Randolph Wilson Bromery, who died last week in Danvers from prostate cancer, was a pioneer in the air, the federal government and the ivory tower. He had just turned 87.
During World War II, Bromery was a Tuskegee Airman, placing him among the first black pilots in the military. After flying escort missions in Italy, he left the Army on a medical discharge because of appendicitis.
Long before the current campaign to increase the number of African American scientists, Bromery was an expert in Earth science. He spent two decades in Washington working for the U.S. Geological Survey, directing an airborne research group.
In 1969, Bromery arrived at the University of Massachusetts Amherst as chairman of its geology department. His transition to higher education was about to lead to his accomplishment of the greatest historical significance, even more so than being a fabled Tuskegee Airman.
He was elevated to vice chancellor of student affairs in 1970. The next year, Chancellor Oswald Tippo resigned. Bromery was named interim chancellor and, in 1972, chancellor of UMass Amherst.

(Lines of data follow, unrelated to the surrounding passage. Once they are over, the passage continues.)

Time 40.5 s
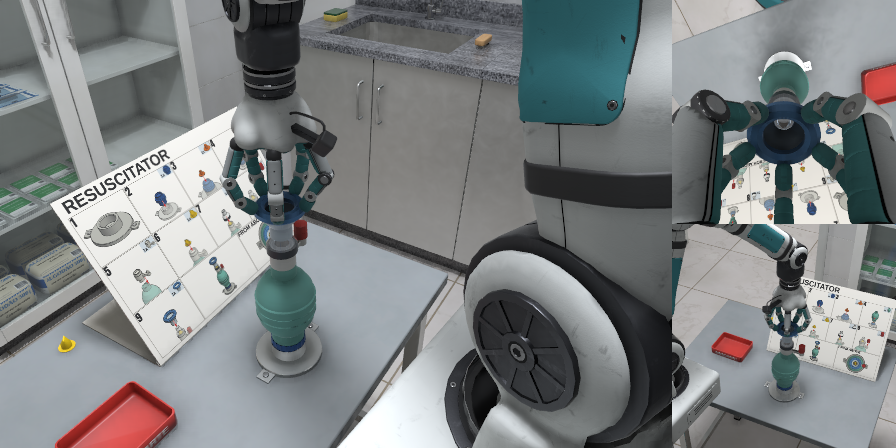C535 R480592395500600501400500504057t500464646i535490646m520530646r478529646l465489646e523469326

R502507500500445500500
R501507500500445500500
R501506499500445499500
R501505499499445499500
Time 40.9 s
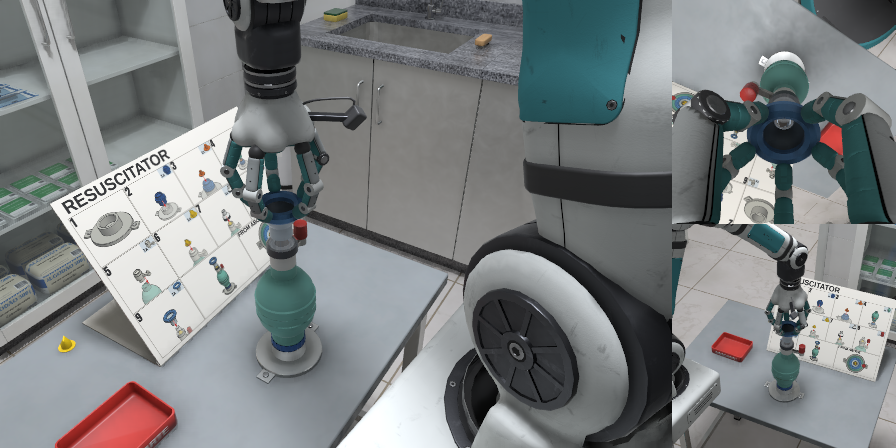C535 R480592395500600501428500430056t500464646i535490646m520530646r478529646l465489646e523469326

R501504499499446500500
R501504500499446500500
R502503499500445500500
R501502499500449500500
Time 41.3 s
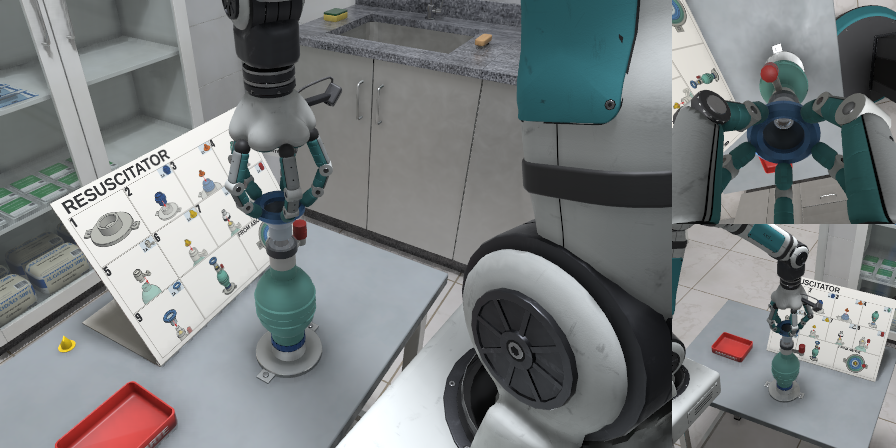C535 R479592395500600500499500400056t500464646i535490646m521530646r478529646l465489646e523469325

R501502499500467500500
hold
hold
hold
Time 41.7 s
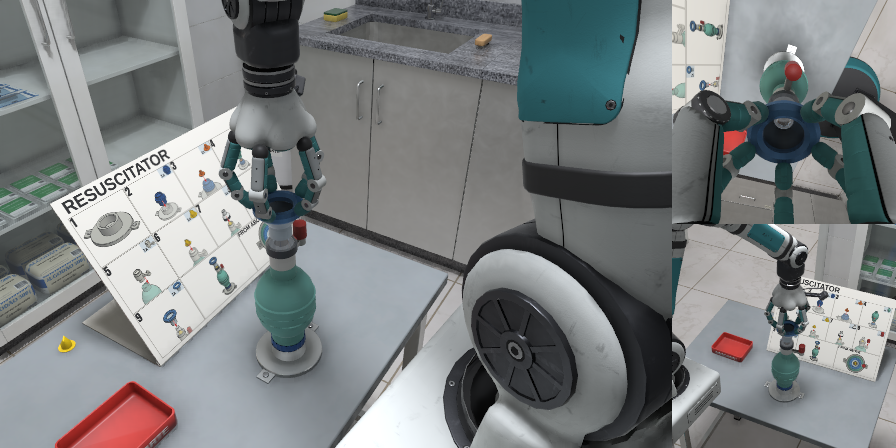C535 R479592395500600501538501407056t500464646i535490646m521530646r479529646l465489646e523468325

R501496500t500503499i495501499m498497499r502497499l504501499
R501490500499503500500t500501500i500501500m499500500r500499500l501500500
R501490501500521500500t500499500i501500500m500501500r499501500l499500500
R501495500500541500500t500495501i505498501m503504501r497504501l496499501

His hiring made Bromery the second known African American to lead a historically white university, assuming the acting role several months after Clifton R. Wharton Jr., a son of Roxbury, became the first at Michigan State University.
Both had been preceded a century earlier by Patrick Healy, who became president of Georgetown University in 1873. But nobody knew Healy, born a slave, was black. He was passing as a white Jesuit priest.
In a 2009 interview, Bromery credited Robert C. Wood, then president of the UMass system, with engineering his elevation to chancellor. Bromery already knew Wood, a former secretary of the U.S. Department of Housing and Urban Development, from federal government circles, though not well.
It was Wood who appointed Bromery interim chancellor and asked him to apply for the permanent job, which university trustees gave him six months later.
“I had no previous experience running a public college or university, especially one with 25,000 students,” Bromery recalled in 2009. “It takes a person like Bob Wood to take that risk. A lot of people wouldn’t take that risk.”
Though he had left the federal government because he wanted to teach, Bromery was up to the administrative task before him.
“I learned how to manage in the federal government because I built my own research branch,” he explained in the interview. “When (Wood) came in as president, I understood his language about how you manage things.”
Bromery remained the chancellor for eight years, resigning in 1979 and returning to the faculty. His leadership served as an inspiration for other black college administrators. Charles Desmond, who chairs the Massachusetts Board of Higher Education, calls Bromery “the godfather in Massachusetts.”
As chancellor, Bromery secured archival space for the W.E.B. Du Bois papers in the university’s library. He was also an inadvertent witness to a historic event in Boston. He was crossing City Hall Plaza to meet Wood when Ted Landsmark, then a civil rights lawyer, was attacked by anti-busing protesters who broke his nose with the long staff of an American flag.
Bromery led UMass Amherst so capably that other colleges in the state kept summoning him to straighten out their management problems. He was acting president of Westfield State College in the 1980s, president of Springfield College in the 1990s and acting president of Roxbury Community College in 2002-2003. He also served as chancellor of the state Board of Regents of Higher Education in 1990-1991, resigning to show his opposition to tuition increases.
When acting Governor Jane Swift asked him to temporarily lead RCC, Bromery said that “I couldn’t say no.” Why? “They essentially said if I didn’t take it, they would close it.”
Bromery said he could not let students from the black community be deprived of opportunities to earn degrees or acquire job skills. So he came out of retirement, saved RCC and cleaned up the mess.
“That was the worst management I’ve seen, financial management,” he said in the interview. “They had a series of presidents in there who didn’t really have the ability to run the college.”
Over the years, Bromery served on a number of corporate boards, including John Hancock Life Insurance, Chase Manhattan Bank, ATandT, and Exxon.
“I know how to find oil,” he said by way of explaining his service on Exxon’s board.
He served as a mineral resource consultant to several West and Central African countries, primarily with the Kennecott Copper Co. He also served as president of the Geological Society of America.
Bromery was born in 1926 in segregated Cumberland in western Maryland. He earned a bachelor’s degree in mathematics from Howard University, a master’s degree in geology from American University and a doctorate in geology from Johns Hopkins University.
Besides his wife, Cecile, Bromery leaves sons Keith of Tallahassee, Fla., Dennis of Amherst, David of Ellicott City, Md., and Chris of Lynn; a daughter, Carol Ann-Thompson of Baltimore; a sister, Bettyjane Coker of Lanham, Md.; a brother, Robert of Bowie, Md.; 11 grandchildren; and three great-grandchildren.
A memorial service was held in Douglass Funeral Home in Amherst. The Bromerys had been longtime residents of Amherst before moving to Peabody last year.